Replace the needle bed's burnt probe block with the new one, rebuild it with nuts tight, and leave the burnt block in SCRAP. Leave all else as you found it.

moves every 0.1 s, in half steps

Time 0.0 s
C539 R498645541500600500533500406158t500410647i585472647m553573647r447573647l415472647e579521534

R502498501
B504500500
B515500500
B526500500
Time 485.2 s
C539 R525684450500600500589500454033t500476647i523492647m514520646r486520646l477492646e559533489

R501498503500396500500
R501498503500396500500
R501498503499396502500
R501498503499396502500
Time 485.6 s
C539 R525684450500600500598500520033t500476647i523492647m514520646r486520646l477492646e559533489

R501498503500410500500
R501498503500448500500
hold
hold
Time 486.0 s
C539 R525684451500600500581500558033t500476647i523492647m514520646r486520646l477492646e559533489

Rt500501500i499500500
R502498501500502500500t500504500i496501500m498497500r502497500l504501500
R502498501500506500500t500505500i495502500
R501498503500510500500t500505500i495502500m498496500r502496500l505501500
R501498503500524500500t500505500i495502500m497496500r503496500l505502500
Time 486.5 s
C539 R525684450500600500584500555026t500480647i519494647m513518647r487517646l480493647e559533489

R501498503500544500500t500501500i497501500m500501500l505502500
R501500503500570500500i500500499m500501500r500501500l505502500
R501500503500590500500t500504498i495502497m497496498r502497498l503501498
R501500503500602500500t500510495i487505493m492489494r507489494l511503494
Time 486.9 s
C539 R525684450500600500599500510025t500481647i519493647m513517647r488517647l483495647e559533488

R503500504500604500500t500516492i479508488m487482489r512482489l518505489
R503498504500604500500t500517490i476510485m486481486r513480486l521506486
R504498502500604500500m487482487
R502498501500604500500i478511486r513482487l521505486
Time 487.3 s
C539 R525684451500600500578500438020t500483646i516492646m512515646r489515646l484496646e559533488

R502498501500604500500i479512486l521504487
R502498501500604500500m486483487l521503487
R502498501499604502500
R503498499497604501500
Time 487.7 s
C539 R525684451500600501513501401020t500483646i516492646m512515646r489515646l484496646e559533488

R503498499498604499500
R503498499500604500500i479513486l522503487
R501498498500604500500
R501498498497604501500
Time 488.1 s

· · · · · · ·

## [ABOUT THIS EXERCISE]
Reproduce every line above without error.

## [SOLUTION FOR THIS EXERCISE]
Replace the needle bed's burnt probe block with the new one, rebuild it with nuts tight, and leave the burnt block in SCRAP. Leave all else as you found it.

moves every 0.1 s, in half steps

Time 0.0 s
C539 R498645541500600500533500406158t500410647i585472647m553573647r447573647l415472647e579521534

R502498501
B504500500
B515500500
B526500500
Time 485.2 s
C539 R525684450500600500589500454033t500476647i523492647m514520646r486520646l477492646e559533489

R501498503500396500500
R501498503500396500500
R501498503499396502500
R501498503499396502500
Time 485.6 s
C539 R525684450500600500598500520033t500476647i523492647m514520646r486520646l477492646e559533489

R501498503500410500500
R501498503500448500500
hold
hold
Time 486.0 s
C539 R525684451500600500581500558033t500476647i523492647m514520646r486520646l477492646e559533489

Rt500501500i499500500
R502498501500502500500t500504500i496501500m498497500r502497500l504501500
R502498501500506500500t500505500i495502500
R501498503500510500500t500505500i495502500m498496500r502496500l505501500
R501498503500524500500t500505500i495502500m497496500r503496500l505502500
Time 486.5 s
C539 R525684450500600500584500555026t500480647i519494647m513518647r487517646l480493647e559533489

R501498503500544500500t500501500i497501500m500501500l505502500
R501500503500570500500i500500499m500501500r500501500l505502500
R501500503500590500500t500504498i495502497m497496498r502497498l503501498
R501500503500602500500t500510495i487505493m492489494r507489494l511503494
Time 486.9 s
C539 R525684450500600500599500510025t500481647i519493647m513517647r488517647l483495647e559533488

R503500504500604500500t500516492i479508488m487482489r512482489l518505489
R503498504500604500500t500517490i476510485m486481486r513480486l521506486
R504498502500604500500m487482487
R502498501500604500500i478511486r513482487l521505486
Time 487.3 s
C539 R525684451500600500578500438020t500483646i516492646m512515646r489515646l484496646e559533488

R502498501500604500500i479512486l521504487
R502498501500604500500m486483487l521503487
R502498501499604502500
R503498499497604501500
Time 487.7 s
C539 R525684451500600501513501401020t500483646i516492646m512515646r489515646l484496646e559533488

R503498499498604499500
R503498499500604500500i479513486l522503487
R501498498500604500500
R501498498497604501500
Time 488.1 s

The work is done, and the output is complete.